22. Requests that are received from commercial organisations are generally for marketing purposes and clearly represent an abuse of the legislation with institutions, and indirectly the taxpayer, subsidising these organisations’ marketing operations. In Leicester’s case, this amounts to around £25,000 per annum. A request recently received by the University asked for detailed information relating to IT equipment and IT support arrangements. It is understood that the same request has also been sent to over 1,400 public authorities. On the basis of a conservative estimate that on average it will require one day’s effort by each authority to respond to the request, this amounts to around six years effort being paid for out of the public purse for a single request for presumably one marketing organisation.

23. There are also examples of requests for which it is difficult to discern any benefit to the public or that could even be considered to be frivolous, which includes a request received for numbers and details of a particular group of students that was graduating to assist in the organisation of a ball.

24. Nevertheless there are clearly a number which do fall within the spirit of the legislation and for which it is important that the right of access is maintained. However, given that the publication scheme is barely used, and that of the 356 requests received by the University over the past three years, a little over 200 may be considered to be in the spirit of the legislation, it is effectively costing the University £185,000 to satisfy the information requirements of an average of 67 requestors each year. Clearly these needs could be addressed in a more cost-effective manner.


25. The University clearly fully supports the principles upon which the legislation is founded. However, in their implementation the University’s view is that the legislation is not meeting requirements. It is expensive to administer and the reactive nature of its application in practice is generating a view by default that public authorities are not only being secretive but are also acting in an improper manner. This is a great disservice and at times can be very offensive to the hard-working and committed staff working in public authorities.

26. The University considers that a more proactive approach is necessary in order to provide broader access to information and to give assurance regarding proper management and use of public funds, and to do so in a more cost-effective manner.

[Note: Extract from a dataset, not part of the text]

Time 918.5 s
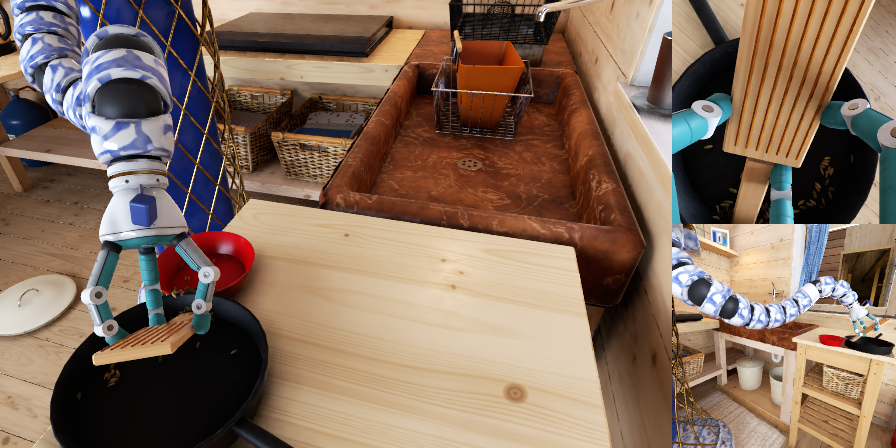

27. There is also a need to review the legislation with respect to the higher education sector, both public and private, in order to provide a “level playing field”. Such review should also give broader consideration of the justification for higher education falling within the scope of the FOI legislation given the reducing level of government funding.

28. A revised approach to FOI could include the following elements:

(a)A more prescriptive publication scheme applicable to the public and private higher education sectors.

(b)Enhanced financial and other regulation where considered appropriate for the publicly-funded HE sector.

(c)A more restricted right of access to information subject to appropriate safeguards.

(d)Greater recognition of public authorities operating in a competitive environment and protection of information of commercial value.

(e)Controls on the accessibility of teaching and research outputs where appropriate.

(f)Greater clarity in the definition and application of exemptions.

(g)Restrictions on who may request access to information and for what purpose linked to a charging method allowing greater cost recovery where appropriate.

29. From the higher education sector’s perspective this approach would place it on a more equal footing with both the private and international sectors, and reduce the cost of compliance, but more importantly it would align with the direction the sector is already taking with respect to the provision of service and information.